Question

How do you write the expression \[{\left( 4 \right)^{\dfrac{4}{3}}}\] in radical form?

Answer 1

Hint: In the given question, we have been asked to calculate a given expression. To solve the question, we need to know how to convert a negative exponential power to a positive exponential power.

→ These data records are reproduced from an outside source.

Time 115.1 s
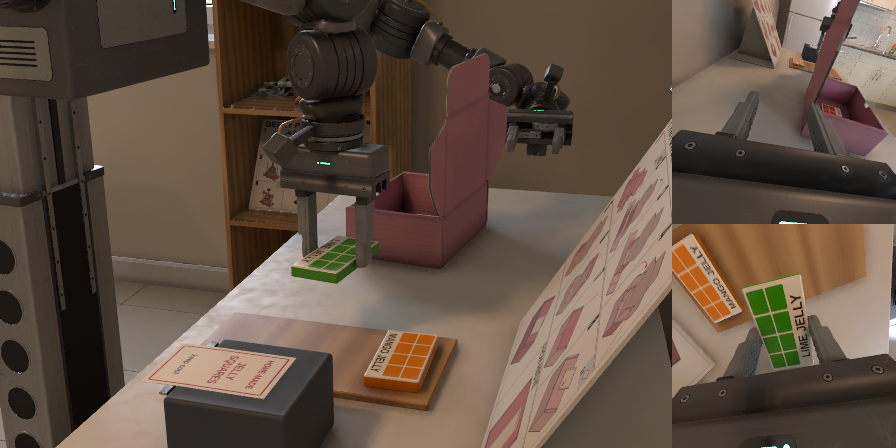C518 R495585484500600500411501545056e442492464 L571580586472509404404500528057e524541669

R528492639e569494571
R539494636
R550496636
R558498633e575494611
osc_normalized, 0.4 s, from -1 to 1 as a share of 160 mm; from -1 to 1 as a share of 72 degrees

We do that, and then we just solve the exponent as normal.

Complete step by step answer:
In the question, the expression to be solved is \[{\left( 4 \right)^{\dfrac{4}{3}}}\].
Now, we find the prime factorization of \[4\],
\[\begin{array}{l}2\left| \!{\underline {\,
  4 \,}} \right. \\2\left| \!{\underline {\,
  2 \,}} \right. \\{\rm{ }}\left| \!{\underline {\,
  1 \,}} \right. \end{array}\]
Hence, \[4 = 2 \times 2 = {2^2}\]
\[{\left( 4 \right)^{\dfrac{4}{3}}} = {\left( {{2^2}} \right)^{\dfrac{4}{3}}}\]
Now, we know, \[{\left( {{a^m}} \right)^n} = {a^{m \times n}}\]
\[{\left( {{2^2}} \right)^{\dfrac{4}{3}}} = {2^{2 \times \dfrac{4}{3}}} = {2^{\dfrac{8}{3}}}\]
Now,
\[{2^8} = 256\]
So, we have,
\[{2^{\dfrac{8}{3}}} = {\left( {256} \right)^{\dfrac{1}{3}}}\]
Also, we know that,
\[256 = 64 \times 4 = {4^3} \times 4\]
Thus,
\[{\left( {256} \right)^{\dfrac{1}{3}}} = {\left( {{4^3} \times 4} \right)^{\dfrac{1}{3}}} = 4\sqrt[3]{4}\]

Hence, the answer is \[4\sqrt[3]{4}\].

Note:
We might get the answer wrong if we do not know the correct meaning of the negative power. A negative power does not affect the sign of the base. The negative power only affects the fraction kind of thing of the number. It does not change anything about the sign with the number. So, if we have a negative power, we just take the reciprocal of the number, and calculate the number normally.